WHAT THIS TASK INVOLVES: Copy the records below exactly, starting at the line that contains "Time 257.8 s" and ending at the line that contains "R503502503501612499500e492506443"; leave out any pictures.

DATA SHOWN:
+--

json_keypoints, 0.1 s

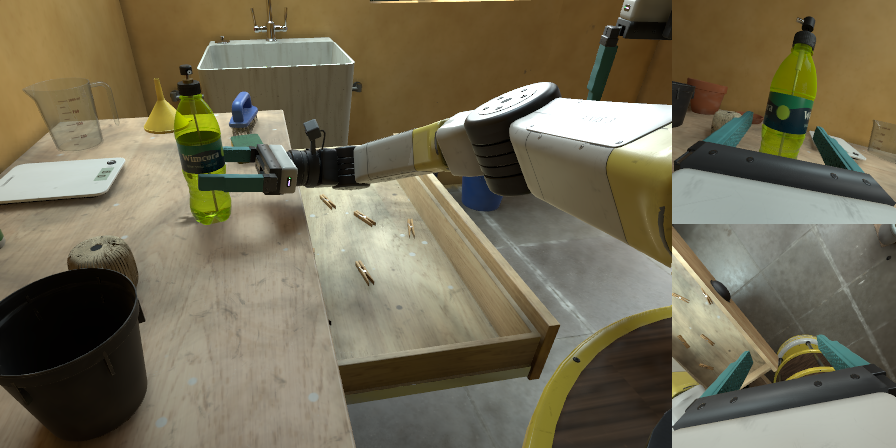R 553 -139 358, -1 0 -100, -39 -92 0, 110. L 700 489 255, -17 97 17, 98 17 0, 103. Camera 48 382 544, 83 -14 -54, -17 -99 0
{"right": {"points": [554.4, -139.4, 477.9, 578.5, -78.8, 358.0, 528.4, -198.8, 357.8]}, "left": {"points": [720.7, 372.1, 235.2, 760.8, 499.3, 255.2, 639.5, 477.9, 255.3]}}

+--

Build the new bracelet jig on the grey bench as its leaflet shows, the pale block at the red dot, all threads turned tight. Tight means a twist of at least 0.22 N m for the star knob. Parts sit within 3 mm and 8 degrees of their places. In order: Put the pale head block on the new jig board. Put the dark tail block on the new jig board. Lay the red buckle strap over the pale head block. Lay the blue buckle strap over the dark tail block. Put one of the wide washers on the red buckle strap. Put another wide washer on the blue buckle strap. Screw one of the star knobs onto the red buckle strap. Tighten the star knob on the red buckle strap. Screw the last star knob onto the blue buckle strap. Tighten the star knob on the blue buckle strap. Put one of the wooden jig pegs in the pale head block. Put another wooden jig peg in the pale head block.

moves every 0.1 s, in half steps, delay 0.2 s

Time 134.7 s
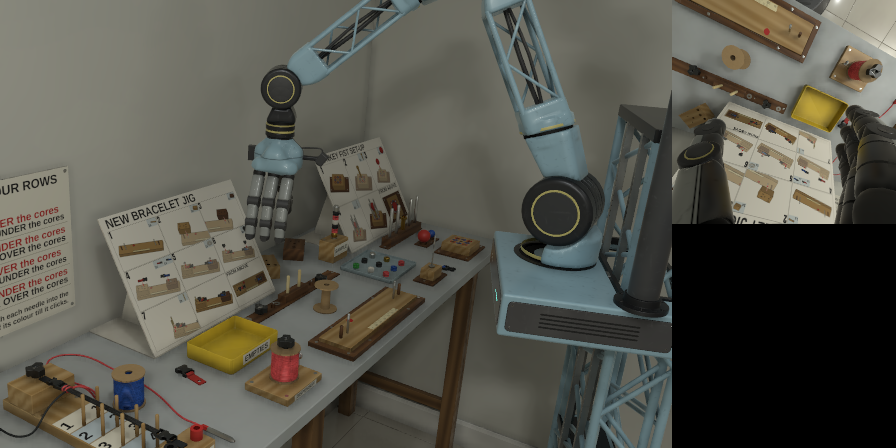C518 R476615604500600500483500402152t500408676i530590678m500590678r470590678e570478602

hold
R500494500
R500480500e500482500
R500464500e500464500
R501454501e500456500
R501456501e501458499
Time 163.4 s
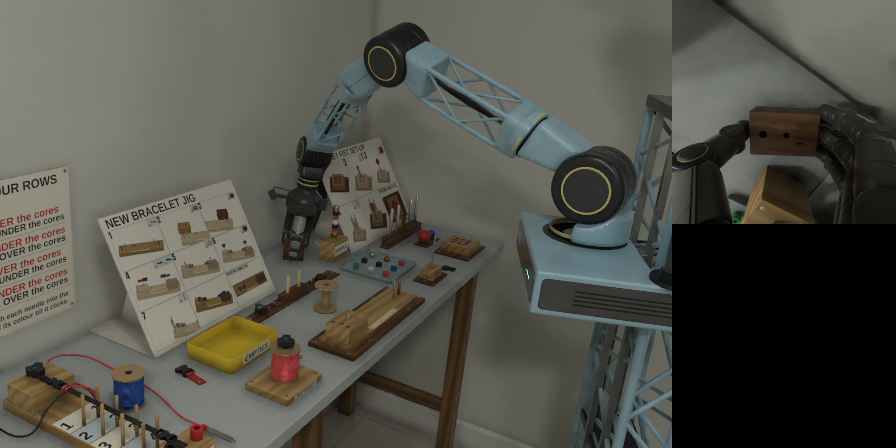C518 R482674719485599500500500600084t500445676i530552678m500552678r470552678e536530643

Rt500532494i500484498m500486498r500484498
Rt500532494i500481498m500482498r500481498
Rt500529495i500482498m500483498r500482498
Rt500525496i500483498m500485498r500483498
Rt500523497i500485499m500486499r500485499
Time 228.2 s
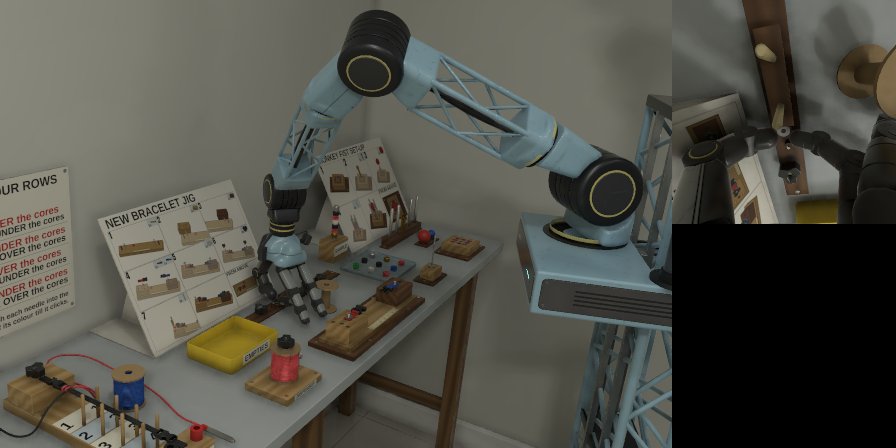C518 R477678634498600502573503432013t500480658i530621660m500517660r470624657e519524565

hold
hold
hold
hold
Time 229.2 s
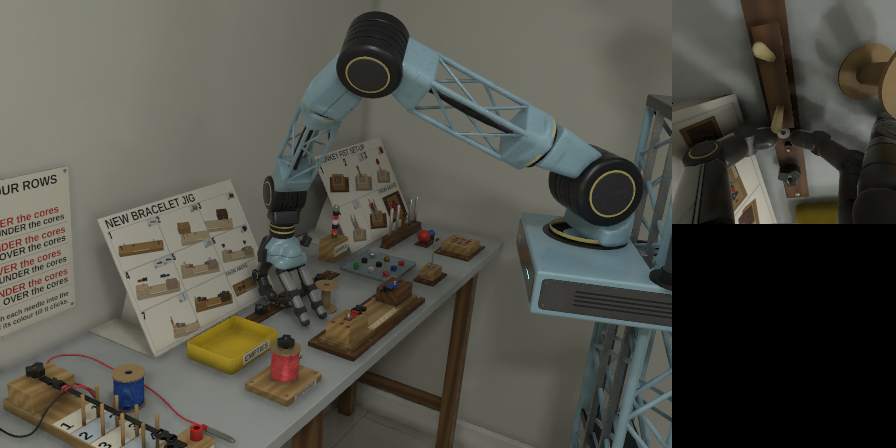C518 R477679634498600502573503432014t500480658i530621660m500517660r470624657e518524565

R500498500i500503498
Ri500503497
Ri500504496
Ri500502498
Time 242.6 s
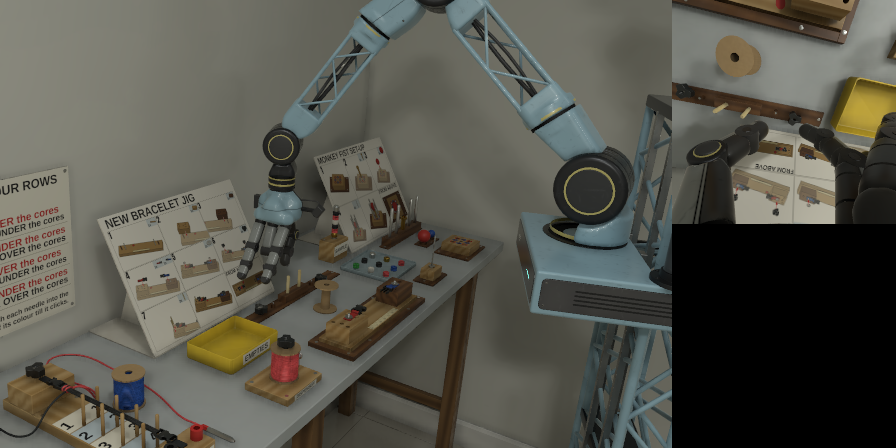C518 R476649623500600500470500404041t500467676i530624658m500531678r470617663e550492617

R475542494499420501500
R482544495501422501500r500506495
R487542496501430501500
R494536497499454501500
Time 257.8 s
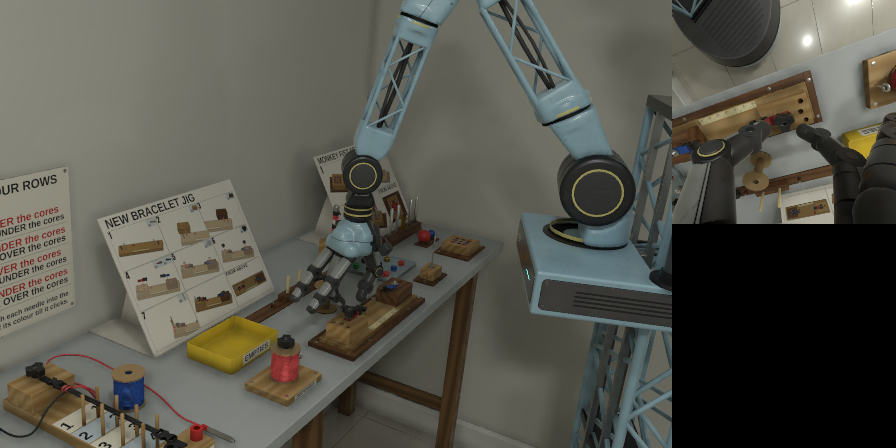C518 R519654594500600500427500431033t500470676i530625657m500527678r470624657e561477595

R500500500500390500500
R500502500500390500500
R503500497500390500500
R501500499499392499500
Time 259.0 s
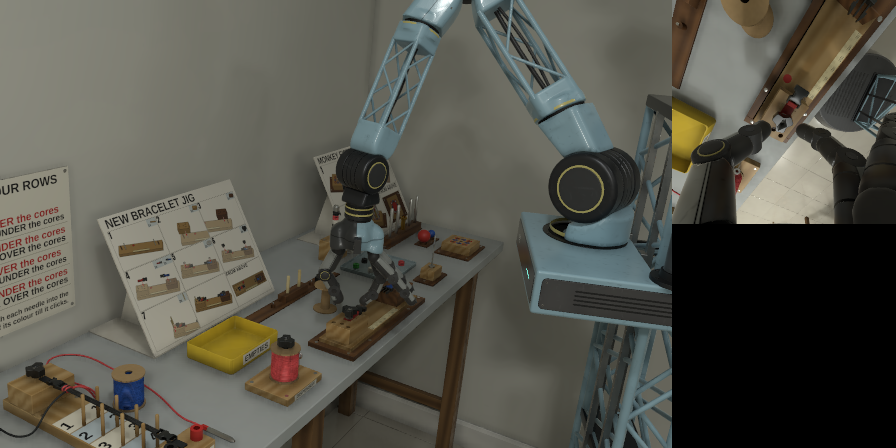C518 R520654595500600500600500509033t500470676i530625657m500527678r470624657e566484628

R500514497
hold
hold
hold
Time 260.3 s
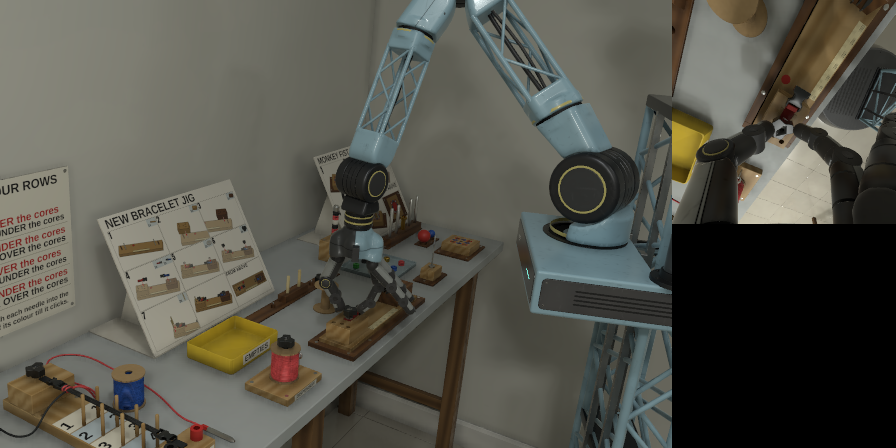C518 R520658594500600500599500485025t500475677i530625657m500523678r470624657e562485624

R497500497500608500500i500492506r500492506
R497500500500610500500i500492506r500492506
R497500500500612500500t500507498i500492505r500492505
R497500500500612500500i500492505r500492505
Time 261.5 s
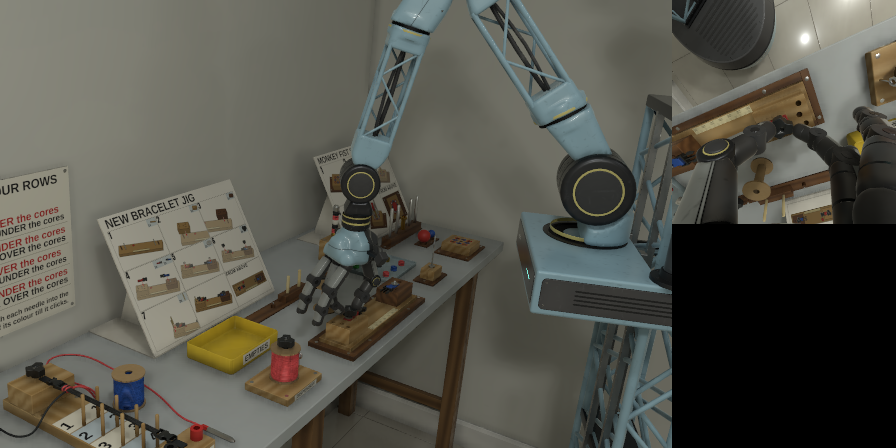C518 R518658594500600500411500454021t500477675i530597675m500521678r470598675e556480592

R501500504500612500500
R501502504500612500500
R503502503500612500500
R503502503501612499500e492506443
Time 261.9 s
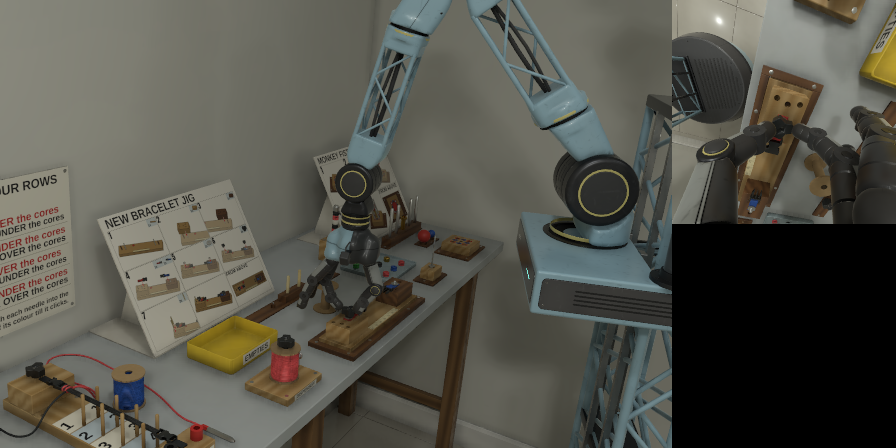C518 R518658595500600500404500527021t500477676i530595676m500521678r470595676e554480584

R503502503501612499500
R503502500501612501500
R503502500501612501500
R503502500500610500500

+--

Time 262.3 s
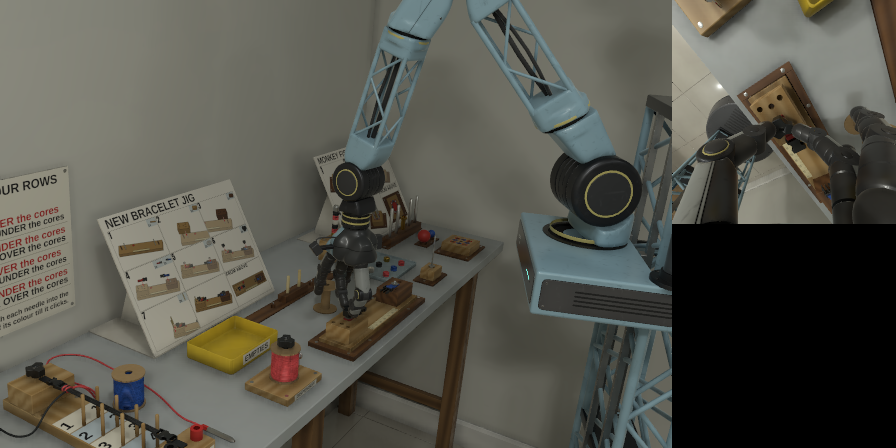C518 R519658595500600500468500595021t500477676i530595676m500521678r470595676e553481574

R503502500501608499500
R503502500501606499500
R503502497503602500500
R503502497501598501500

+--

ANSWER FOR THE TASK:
Time 257.8 s
C518 R519654594500600500427500431033t500470676i530625657m500527678r470624657e561477595

R500500500500390500500
R500502500500390500500
R503500497500390500500
R501500499499392499500
Time 259.0 s
C518 R520654595500600500600500509033t500470676i530625657m500527678r470624657e566484628

R500514497
hold
hold
hold
Time 260.3 s
C518 R520658594500600500599500485025t500475677i530625657m500523678r470624657e562485624

R497500497500608500500i500492506r500492506
R497500500500610500500i500492506r500492506
R497500500500612500500t500507498i500492505r500492505
R497500500500612500500i500492505r500492505
Time 261.5 s
C518 R518658594500600500411500454021t500477675i530597675m500521678r470598675e556480592

R501500504500612500500
R501502504500612500500
R503502503500612500500
R503502503501612499500e492506443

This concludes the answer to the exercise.